Vanna led us to the end of the street and through a gate, and suddenly without warning we were in a beautiful, walled off garden area that had been saved from retail. Koi ponds, pagodas, bridges, statues, stone formations--all breathtaking.
After fighting our way back through the pedestrian streets of Old Town, we got back in the van and fought our way through traffic to the Central Hotel for dinner. Driving in Shanghai--that is another topic entirely, and will be saved for another time. After another interesting dinner of local Shanghai delicacies (including black fungus and tiny shrimps complete with heads, tails, feet and eyes), we saw an acrobat show.
The acrobat show was a thoroughly made-for-tourists experience, complete with fancy lights, sparkly spandex costumes, obnoxious tourist audience who talked (and took pictures--can you imagine??) the whole time, and culminated in eight people driving motorcycles around the inside of a steel cage.

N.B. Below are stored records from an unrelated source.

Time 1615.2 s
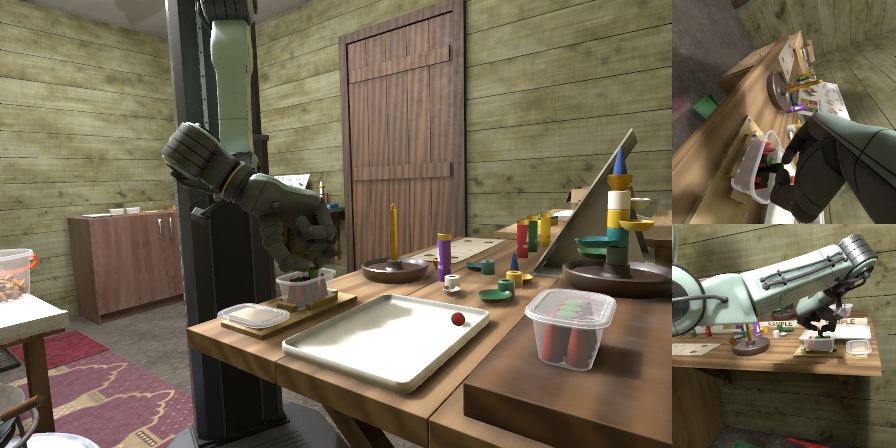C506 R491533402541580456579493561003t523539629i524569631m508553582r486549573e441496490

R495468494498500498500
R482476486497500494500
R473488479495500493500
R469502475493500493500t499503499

Still, you have to respect the timing and athleticism.
Here is a video:
(I tried to upload it, not sure if it works...)
On the final insane Mario Cart-like drive through the streets of Shanghai, under the elevated freeways backlit with flourescent blue lighting and along the river bank with all the skyscrapers doubling as laser light shows, the streets were packed with people and traffic. The ubiquitousness of the light effects gave it a Gotham-meets-the-Jetson's feel. With its elaborate architecture and sprawl of 20 million people, Shanghai is definitely the City of the Future.